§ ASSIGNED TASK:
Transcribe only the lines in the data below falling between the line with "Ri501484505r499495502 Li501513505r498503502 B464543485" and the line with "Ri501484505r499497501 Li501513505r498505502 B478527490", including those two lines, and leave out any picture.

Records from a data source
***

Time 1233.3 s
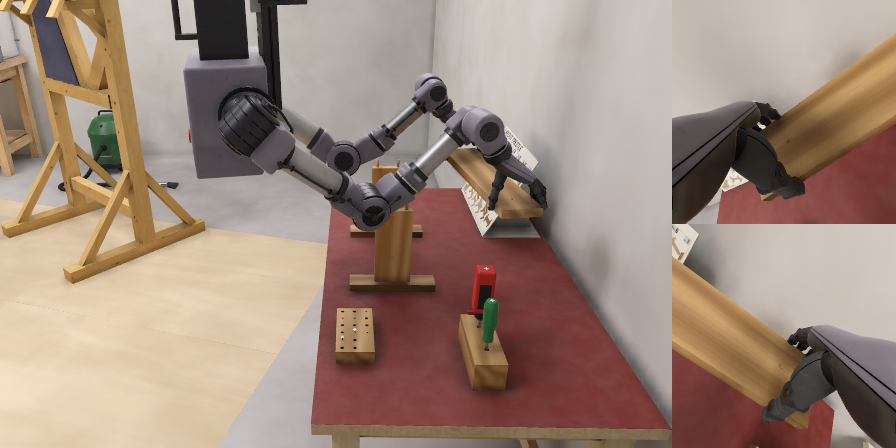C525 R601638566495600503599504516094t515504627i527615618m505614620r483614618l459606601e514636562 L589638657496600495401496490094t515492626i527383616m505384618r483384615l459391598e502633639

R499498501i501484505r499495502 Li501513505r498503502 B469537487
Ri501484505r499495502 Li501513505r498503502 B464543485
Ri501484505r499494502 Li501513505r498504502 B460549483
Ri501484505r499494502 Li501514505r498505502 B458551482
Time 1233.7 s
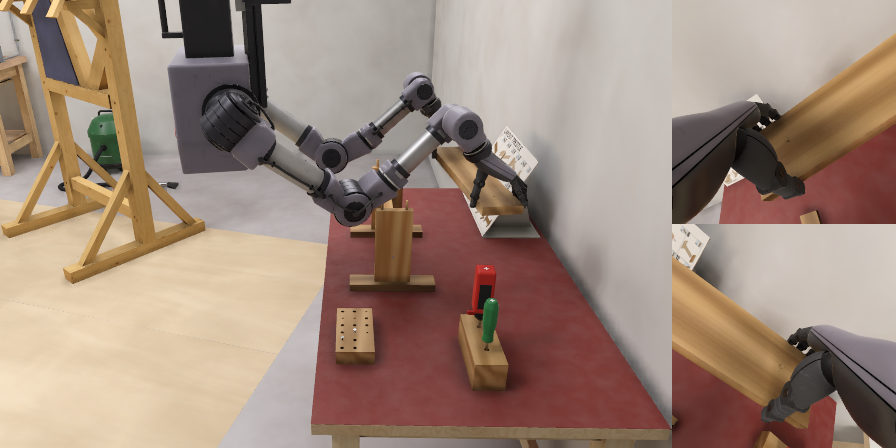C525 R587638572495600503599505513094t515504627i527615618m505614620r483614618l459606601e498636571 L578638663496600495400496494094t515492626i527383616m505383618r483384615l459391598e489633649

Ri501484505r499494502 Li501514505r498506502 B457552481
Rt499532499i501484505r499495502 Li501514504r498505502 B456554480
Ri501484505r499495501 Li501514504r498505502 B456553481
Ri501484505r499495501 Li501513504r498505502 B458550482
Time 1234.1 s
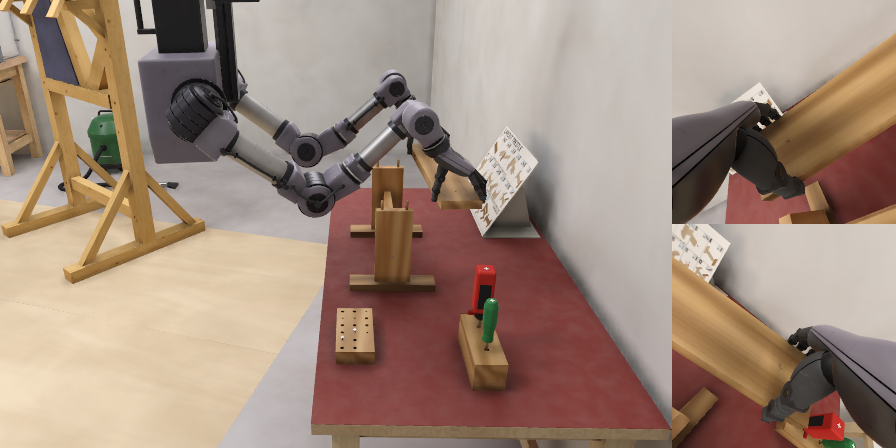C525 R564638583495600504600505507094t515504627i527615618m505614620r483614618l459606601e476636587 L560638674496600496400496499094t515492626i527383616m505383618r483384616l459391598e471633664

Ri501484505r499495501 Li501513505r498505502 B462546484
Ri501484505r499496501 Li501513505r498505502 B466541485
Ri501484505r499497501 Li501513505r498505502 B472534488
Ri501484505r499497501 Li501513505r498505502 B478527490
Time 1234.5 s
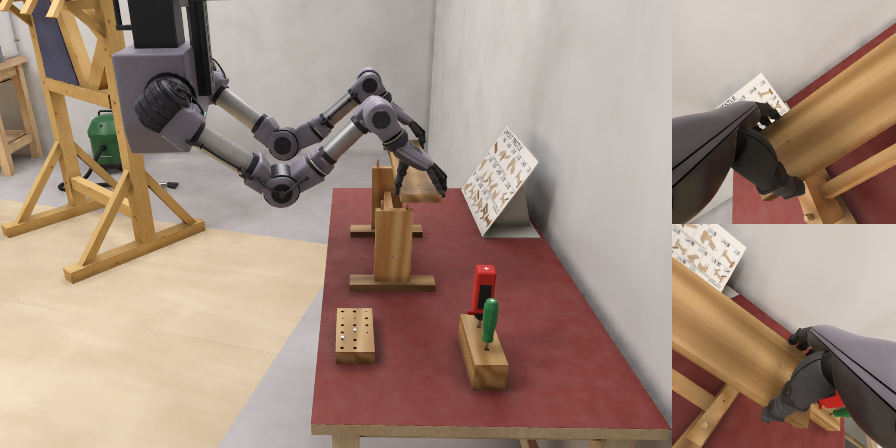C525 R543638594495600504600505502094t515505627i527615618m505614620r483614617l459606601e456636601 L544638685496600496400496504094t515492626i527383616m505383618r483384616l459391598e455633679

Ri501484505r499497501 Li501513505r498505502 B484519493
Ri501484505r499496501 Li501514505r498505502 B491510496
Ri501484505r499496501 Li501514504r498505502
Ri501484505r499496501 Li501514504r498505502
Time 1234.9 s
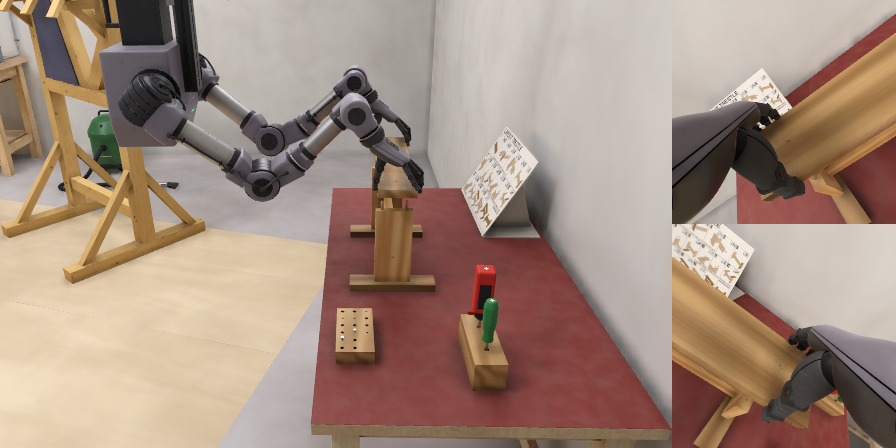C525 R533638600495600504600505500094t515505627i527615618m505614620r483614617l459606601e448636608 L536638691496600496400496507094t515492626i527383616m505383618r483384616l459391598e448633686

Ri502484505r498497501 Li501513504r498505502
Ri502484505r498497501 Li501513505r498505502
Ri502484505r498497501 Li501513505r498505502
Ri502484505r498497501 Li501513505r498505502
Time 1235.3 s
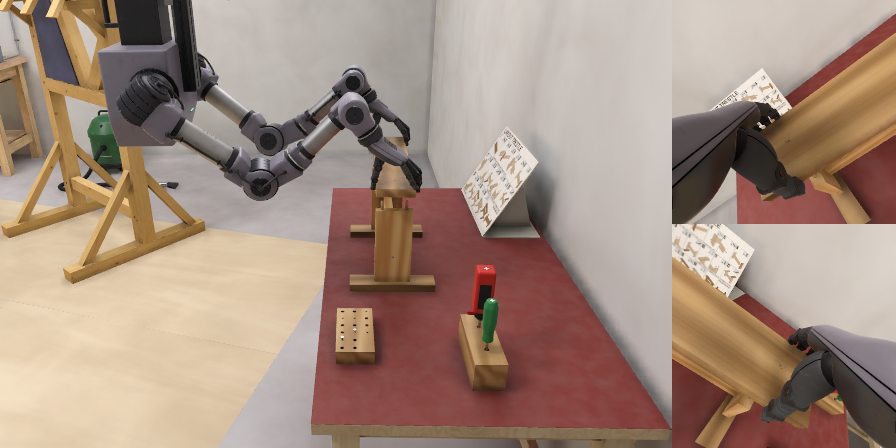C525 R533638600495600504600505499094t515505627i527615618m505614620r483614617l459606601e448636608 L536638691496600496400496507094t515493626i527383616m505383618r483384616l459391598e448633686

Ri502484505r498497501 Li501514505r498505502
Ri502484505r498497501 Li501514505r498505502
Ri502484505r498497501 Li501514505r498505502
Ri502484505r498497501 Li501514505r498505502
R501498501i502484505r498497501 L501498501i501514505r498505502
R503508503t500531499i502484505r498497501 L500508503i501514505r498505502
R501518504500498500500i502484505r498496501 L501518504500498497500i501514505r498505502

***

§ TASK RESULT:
Ri501484505r499495502 Li501513505r498503502 B464543485
Ri501484505r499494502 Li501513505r498504502 B460549483
Ri501484505r499494502 Li501514505r498505502 B458551482
Time 1233.7 s
C525 R587638572495600503599505513094t515504627i527615618m505614620r483614618l459606601e498636571 L578638663496600495400496494094t515492626i527383616m505383618r483384615l459391598e489633649

Ri501484505r499494502 Li501514505r498506502 B457552481
Rt499532499i501484505r499495502 Li501514504r498505502 B456554480
Ri501484505r499495501 Li501514504r498505502 B456553481
Ri501484505r499495501 Li501513504r498505502 B458550482
Time 1234.1 s
C525 R564638583495600504600505507094t515504627i527615618m505614620r483614618l459606601e476636587 L560638674496600496400496499094t515492626i527383616m505383618r483384616l459391598e471633664

Ri501484505r499495501 Li501513505r498505502 B462546484
Ri501484505r499496501 Li501513505r498505502 B466541485
Ri501484505r499497501 Li501513505r498505502 B472534488
Ri501484505r499497501 Li501513505r498505502 B478527490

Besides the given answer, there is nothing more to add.